フィリピンでは緑茶が飲まれていなかった。

フィリピンには中国系フィリピン人も人口の10%いる(混血化が進んでいるので、中国文化を継承しているわけではない。中国文化を継承する人口は人口の1%程度)ので、スーパーへ行くとウーロン茶やジャスミン茶がないこともないのだが、一般的にはそれもあまり飲まれていない。では一般のフィリピン人は何を飲んでいるのか?と言えば、コーヒーである。それも、ネスカフェなどのインスタント・コーヒーだ。



ネスカフェ
ネスカフェ・インスタント・コーヒー

あまり知られていないが、フィリピンもコーヒーの生産国である。コーヒーはスペインの植民地時代、修道士によってもたらされ、バタンガス地方を中心に栽培された。当時栽培されていたのはリベリカ種のバラコ(Barako)と呼ばれるコーヒーで、19世紀には世界第4位の輸出量を誇るコーヒー生産国となった。しかし、1889年、病虫害の発生によりフィリピンのコーヒー産業は壊滅的打撃を受け、衰退した。(Philippine Coffee Board)

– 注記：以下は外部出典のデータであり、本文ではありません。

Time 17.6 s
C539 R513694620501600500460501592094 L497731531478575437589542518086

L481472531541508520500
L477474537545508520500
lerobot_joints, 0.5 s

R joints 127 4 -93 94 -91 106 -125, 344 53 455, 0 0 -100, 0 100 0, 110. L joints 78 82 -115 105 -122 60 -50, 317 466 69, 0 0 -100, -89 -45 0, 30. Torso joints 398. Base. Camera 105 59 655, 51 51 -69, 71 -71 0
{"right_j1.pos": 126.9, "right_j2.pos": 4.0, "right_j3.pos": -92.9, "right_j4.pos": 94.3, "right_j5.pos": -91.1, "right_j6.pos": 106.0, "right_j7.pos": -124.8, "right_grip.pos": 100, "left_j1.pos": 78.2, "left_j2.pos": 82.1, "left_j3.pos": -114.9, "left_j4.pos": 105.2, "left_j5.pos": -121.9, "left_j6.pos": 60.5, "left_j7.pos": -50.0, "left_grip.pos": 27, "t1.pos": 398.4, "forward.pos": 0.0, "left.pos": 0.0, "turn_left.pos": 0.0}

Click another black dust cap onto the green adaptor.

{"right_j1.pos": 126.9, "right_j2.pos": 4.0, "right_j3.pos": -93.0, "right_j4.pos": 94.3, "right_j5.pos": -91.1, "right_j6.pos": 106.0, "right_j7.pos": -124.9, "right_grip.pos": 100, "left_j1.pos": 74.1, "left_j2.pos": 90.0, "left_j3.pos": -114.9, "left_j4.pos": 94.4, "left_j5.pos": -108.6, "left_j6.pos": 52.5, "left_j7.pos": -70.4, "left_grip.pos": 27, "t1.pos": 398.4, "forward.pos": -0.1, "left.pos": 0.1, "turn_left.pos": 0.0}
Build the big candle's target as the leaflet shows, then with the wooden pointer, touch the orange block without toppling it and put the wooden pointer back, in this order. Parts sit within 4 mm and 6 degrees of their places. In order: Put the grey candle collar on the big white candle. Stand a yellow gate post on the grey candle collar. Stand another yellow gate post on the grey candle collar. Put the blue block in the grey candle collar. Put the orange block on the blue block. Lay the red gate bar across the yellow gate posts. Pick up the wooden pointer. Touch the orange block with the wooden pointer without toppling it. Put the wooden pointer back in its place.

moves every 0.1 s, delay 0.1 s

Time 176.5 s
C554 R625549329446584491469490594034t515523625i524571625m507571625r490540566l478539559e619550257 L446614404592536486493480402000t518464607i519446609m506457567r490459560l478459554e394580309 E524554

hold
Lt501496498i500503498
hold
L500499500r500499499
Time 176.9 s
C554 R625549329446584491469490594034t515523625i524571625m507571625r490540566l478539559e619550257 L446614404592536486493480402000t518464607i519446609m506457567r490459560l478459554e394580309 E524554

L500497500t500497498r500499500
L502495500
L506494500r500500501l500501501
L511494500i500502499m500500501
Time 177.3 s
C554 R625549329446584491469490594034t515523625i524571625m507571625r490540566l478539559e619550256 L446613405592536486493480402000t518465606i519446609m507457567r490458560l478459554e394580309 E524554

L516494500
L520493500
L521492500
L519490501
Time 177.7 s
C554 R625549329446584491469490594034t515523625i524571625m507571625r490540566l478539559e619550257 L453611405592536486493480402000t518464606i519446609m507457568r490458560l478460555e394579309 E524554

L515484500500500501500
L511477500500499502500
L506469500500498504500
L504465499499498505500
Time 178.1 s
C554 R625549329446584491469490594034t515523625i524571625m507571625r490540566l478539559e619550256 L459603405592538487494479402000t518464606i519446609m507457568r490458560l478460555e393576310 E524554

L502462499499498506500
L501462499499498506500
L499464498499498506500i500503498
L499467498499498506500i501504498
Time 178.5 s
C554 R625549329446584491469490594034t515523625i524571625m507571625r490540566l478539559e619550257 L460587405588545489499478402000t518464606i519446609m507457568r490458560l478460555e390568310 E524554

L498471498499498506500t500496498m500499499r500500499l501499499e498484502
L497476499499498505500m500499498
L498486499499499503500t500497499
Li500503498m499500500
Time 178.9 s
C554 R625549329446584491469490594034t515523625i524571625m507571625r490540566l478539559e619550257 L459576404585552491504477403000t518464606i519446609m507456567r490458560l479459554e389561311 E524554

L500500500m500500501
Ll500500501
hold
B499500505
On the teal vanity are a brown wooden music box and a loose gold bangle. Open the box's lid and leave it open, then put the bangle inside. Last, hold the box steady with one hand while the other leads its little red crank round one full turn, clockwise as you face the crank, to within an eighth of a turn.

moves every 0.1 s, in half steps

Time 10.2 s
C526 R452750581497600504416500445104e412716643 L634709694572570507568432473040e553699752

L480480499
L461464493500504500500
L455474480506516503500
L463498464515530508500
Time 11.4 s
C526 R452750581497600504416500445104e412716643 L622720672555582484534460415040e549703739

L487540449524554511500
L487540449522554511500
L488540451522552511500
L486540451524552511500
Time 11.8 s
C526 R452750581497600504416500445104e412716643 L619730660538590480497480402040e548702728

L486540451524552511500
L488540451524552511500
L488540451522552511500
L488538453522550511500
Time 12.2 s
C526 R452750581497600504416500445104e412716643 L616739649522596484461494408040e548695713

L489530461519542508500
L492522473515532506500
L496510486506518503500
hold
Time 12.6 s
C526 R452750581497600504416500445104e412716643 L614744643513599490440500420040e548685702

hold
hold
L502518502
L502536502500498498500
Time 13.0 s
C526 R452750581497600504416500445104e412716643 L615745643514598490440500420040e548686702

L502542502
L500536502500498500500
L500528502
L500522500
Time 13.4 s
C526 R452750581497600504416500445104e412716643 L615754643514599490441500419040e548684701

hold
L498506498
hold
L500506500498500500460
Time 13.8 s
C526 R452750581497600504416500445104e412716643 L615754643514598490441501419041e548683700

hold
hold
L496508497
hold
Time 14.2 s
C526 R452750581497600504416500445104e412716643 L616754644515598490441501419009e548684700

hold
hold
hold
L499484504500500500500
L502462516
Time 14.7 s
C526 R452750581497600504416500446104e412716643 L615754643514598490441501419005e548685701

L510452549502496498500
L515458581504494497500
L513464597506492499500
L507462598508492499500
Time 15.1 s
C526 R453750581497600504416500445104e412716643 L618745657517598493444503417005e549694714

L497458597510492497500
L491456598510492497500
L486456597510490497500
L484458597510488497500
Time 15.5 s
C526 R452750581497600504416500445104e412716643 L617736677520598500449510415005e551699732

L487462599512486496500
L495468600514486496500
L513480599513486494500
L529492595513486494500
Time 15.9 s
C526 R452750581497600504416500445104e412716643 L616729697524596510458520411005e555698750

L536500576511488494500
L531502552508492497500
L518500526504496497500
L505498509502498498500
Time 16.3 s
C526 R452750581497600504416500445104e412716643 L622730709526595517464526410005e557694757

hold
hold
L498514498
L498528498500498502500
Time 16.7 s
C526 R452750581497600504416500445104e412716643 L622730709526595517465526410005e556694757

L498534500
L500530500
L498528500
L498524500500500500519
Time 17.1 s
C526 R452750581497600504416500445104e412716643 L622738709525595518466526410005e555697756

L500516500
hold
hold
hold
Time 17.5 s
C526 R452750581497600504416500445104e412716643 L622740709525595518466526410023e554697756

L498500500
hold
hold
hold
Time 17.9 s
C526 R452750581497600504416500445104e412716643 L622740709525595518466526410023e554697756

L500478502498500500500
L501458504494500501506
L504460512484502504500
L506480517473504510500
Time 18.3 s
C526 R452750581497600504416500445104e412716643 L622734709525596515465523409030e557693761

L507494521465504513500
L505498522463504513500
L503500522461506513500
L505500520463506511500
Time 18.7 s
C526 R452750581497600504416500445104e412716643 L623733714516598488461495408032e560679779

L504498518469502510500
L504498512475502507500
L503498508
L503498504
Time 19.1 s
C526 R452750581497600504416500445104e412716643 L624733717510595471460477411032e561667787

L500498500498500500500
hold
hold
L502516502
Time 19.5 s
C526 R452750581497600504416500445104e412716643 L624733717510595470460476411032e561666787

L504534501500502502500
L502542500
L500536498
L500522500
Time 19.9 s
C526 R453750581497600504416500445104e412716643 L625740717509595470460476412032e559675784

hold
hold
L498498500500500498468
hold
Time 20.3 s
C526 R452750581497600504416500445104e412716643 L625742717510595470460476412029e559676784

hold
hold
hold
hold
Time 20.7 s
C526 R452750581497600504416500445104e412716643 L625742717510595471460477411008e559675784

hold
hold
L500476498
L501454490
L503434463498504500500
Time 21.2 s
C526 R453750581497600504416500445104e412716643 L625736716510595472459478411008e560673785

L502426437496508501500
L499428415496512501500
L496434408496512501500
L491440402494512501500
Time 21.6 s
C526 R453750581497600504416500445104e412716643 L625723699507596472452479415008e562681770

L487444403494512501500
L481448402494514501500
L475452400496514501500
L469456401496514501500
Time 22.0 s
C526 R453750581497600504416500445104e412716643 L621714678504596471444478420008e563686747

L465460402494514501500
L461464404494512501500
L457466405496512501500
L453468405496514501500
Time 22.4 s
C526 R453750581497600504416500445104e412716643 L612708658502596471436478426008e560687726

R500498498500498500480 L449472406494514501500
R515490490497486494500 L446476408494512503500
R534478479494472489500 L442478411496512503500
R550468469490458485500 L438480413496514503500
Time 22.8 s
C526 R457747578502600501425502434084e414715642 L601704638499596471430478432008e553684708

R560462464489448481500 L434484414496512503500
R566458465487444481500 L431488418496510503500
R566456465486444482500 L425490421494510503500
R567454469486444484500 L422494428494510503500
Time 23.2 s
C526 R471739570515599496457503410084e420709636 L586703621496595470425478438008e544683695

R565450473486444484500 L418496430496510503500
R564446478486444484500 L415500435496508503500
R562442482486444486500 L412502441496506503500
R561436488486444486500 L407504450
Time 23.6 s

戦後、アメリカ政府の推奨により、病虫害に強いロブスタ種のコーヒーが紹介された。これはインスタント・コーヒーの原料となることもあり、再びバタンガス地方で栽培が普及した。現在、生産量は年間42,000トンで世界第21位(USDA 2009)と、それほど多いわけでもないが、インスタント・コーヒーに加工され、国内消費量の7割を賄っている。

そうしたわけで、フィリピンでは緑茶は飲まれてこなかった。

そんなフィリピンでも、数年前から、ペットボトル入りの緑茶が出回るようになった。但し、これらは砂糖が加えられ、アップル、ミント、レモンなどのフレーバーまで付け加えられた、緑茶とは似ても似つかない代物だった。どうやら世界は緑茶ブームで、こうして味付けされた製品が世界中で売れているらしい。

C2 green tea.jpg
フィリピンの緑茶飲料 C2

また、そうした味付けのされていない、緑茶ティーバッグもスーパーで見かけるようになった。これまで何度か、「緑茶」「Green Tea」さらには「お茶」「日本茶」と書かれたものを、試しに買って、飲んでみたことがあるのだが、緑茶を知らない人間が飲んだら、二度と緑茶を飲まないだろうし、緑茶を知っている人間が飲んだら、一口だけ飲んで、もう、近づかないだろう味のものばかりだったのだ。具体的には、どんな淹れ方をしても味が薄くて白湯を飲んでるみたいなものや、逆に、ただ苦いだけで、香りも旨みも何もないもの、さらには、なぜだかやっぱり砂糖やミントで味付けされたものまで・・・・

そして今日、また気になる緑茶を発見した。「LIPTON GREEN TEA」である。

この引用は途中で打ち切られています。